The JRSP, a Jordanian proposal to solve the country’s chronic water shortage, will be the first phase of the World Bank-led Red-Dead Project, Minister of Water and Irrigation Mousa Jamani said yesterday.
“The Red-Dead Project is costly; therefore, it will be carried out in phases. The tendering process of the JRSP has started and a committee to oversee procedures is being formed,” he told reporters during a press conference.
Asked whether the World Bank has approved considering the JRSP as the first phase of the Red-Dead Project, Jamani said that since the two projects have similar goals, the World Bank would not object.
However, in a report posted last week on the World Bank’s website, the international organisation said that the Red Sea-Dead Sea Water Conveyance Study Programme “is distinct and separate from other schemes currently under discussion by some of the governments interested in the Dead Sea”.
The World Bank listed the JRSP and a unilateral Israeli initiative called the “Red Sea-Dead Sea Canal” as projects that include extensive real estate and tourism development but are not related to its study programme.
The ministry plans to start implementing the JRSP project as soon as possible to begin drawing water from it by 2022, Jamani said.
Under the first phase of the project, announced during the World Economic Forum in 2009, water will be conveyed from the Red Sea through pipelines to a desalination facility that will be built in Aqaba. Water generated from the plant will be distributed to the port city and surrounding development projects.
The project entails extracting 2,150mcm of water from the Red Sea every year; 930mcm will be desalinated and 1,220mcm will be channelled into the shrinking Dead Sea. In addition, 180 megawatts of electricity will be generated by projected hydropower stations.
In addition to providing much needed water, the JRSP includes an economic development programme that entails the establishment of gated communities, resorts, industries and other projects, according to the ministry.
The minister also announced that the results of a feasibility and impact study for the Red-Dead Project, the preliminary results of which were posted on the World Bank’s website last week, will be published within the next two months.
“By mid-February next year, the results of the Red Sea-Dead Sea Water Conveyance Study Programme will be announced to the public. Generally speaking, the results are positive, although there are some manageable impacts,” Jamani noted.

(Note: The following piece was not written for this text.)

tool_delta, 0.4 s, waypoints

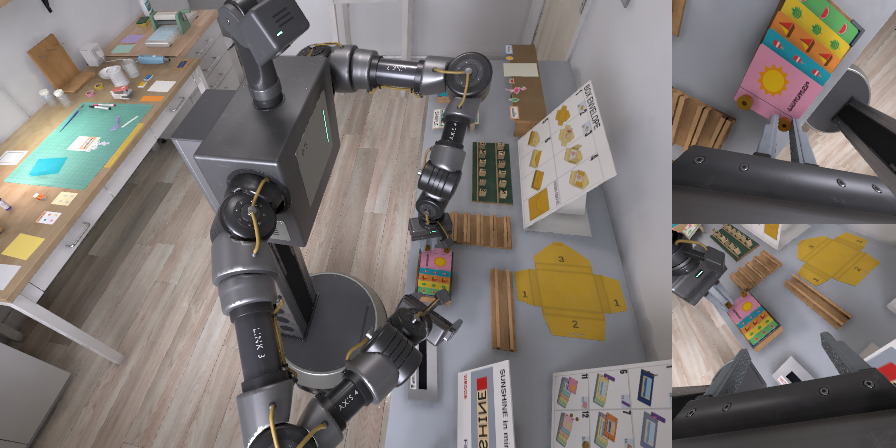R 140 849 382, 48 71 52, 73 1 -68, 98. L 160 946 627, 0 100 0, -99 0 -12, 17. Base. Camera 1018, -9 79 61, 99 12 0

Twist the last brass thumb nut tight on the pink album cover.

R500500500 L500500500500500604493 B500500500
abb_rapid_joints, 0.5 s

He added that once out, the results of the study programme will give the go-ahead for beneficiaries to start the project’s tendering and implementation processes.
The study programme involved the preparation of five interrelated studies: a feasibility study, an environmental and social assessment, a study of alternatives (which examines other options available to the beneficiary parties to address the degradation of the Dead Sea and the production of additional potable water by means other than the identified water conveyance option), a Red Sea modelling study and a Dead Sea modelling study.
Preliminary results of the study programme showed that a large-scale conveyance of seawater from the Red Sea to the Dead Sea is technically possible, but might entail risks as well as environmental and social impacts, according to the World Bank.
The estimated cost of a full-scale conveyance project, including the pipes that would carry water to urban centres, would exceed $10 billion, the organisation said.